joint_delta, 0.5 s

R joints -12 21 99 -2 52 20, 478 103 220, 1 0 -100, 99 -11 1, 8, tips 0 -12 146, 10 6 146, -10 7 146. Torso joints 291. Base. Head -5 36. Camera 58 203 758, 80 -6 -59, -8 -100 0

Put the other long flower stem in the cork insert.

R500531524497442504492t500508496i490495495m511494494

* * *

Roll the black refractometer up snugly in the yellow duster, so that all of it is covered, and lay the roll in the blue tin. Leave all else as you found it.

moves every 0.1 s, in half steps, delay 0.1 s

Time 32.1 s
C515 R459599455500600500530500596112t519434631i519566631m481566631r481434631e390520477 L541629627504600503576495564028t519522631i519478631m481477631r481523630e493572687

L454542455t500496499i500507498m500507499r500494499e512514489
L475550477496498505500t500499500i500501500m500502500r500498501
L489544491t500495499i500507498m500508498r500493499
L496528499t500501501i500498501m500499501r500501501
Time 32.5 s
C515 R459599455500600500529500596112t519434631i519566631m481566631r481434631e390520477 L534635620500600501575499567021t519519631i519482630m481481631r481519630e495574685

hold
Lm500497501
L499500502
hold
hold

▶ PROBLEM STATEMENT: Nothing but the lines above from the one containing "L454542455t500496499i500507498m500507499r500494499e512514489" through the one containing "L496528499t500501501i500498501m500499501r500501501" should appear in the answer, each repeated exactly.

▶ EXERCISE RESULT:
L454542455t500496499i500507498m500507499r500494499e512514489
L475550477496498505500t500499500i500501500m500502500r500498501
L489544491t500495499i500507498m500508498r500493499
L496528499t500501501i500498501m500499501r500501501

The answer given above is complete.